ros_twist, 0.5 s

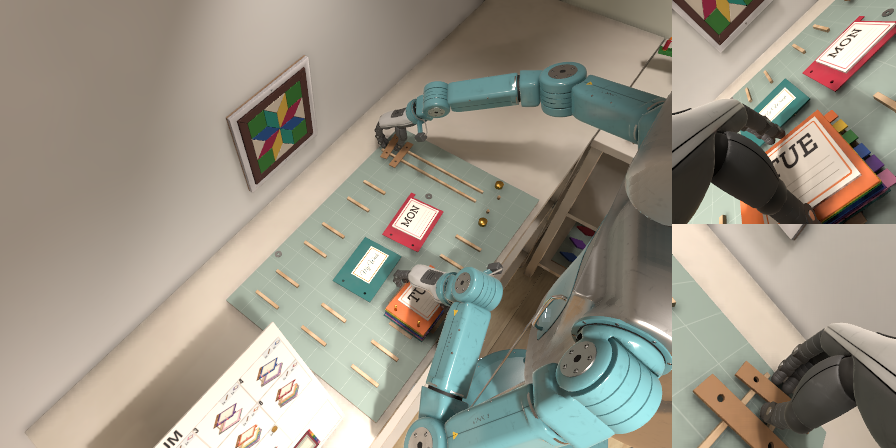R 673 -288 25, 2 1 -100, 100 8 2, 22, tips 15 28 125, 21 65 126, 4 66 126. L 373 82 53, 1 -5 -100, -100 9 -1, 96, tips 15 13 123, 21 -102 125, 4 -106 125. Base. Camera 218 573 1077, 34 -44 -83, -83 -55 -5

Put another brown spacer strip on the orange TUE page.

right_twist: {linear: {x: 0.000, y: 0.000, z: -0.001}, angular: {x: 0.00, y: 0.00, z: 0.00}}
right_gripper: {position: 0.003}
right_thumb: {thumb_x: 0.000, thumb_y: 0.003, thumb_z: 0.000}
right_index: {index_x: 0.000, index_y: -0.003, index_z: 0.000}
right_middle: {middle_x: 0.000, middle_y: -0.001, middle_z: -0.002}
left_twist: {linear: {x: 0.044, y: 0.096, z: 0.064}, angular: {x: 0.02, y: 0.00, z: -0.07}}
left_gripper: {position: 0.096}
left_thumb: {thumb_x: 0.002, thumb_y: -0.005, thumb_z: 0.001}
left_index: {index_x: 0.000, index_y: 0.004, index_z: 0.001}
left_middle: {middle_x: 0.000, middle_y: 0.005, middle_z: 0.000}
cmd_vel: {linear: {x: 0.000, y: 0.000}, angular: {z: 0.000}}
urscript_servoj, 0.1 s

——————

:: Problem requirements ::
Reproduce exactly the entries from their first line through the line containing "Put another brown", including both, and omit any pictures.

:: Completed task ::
ros_twist, 0.5 s

R 673 -288 25, 2 1 -100, 100 8 2, 22, tips 15 28 125, 21 65 126, 4 66 126. L 373 82 53, 1 -5 -100, -100 9 -1, 96, tips 15 13 123, 21 -102 125, 4 -106 125. Base. Camera 218 573 1077, 34 -44 -83, -83 -55 -5

Put another brown spacer strip on the orange TUE page.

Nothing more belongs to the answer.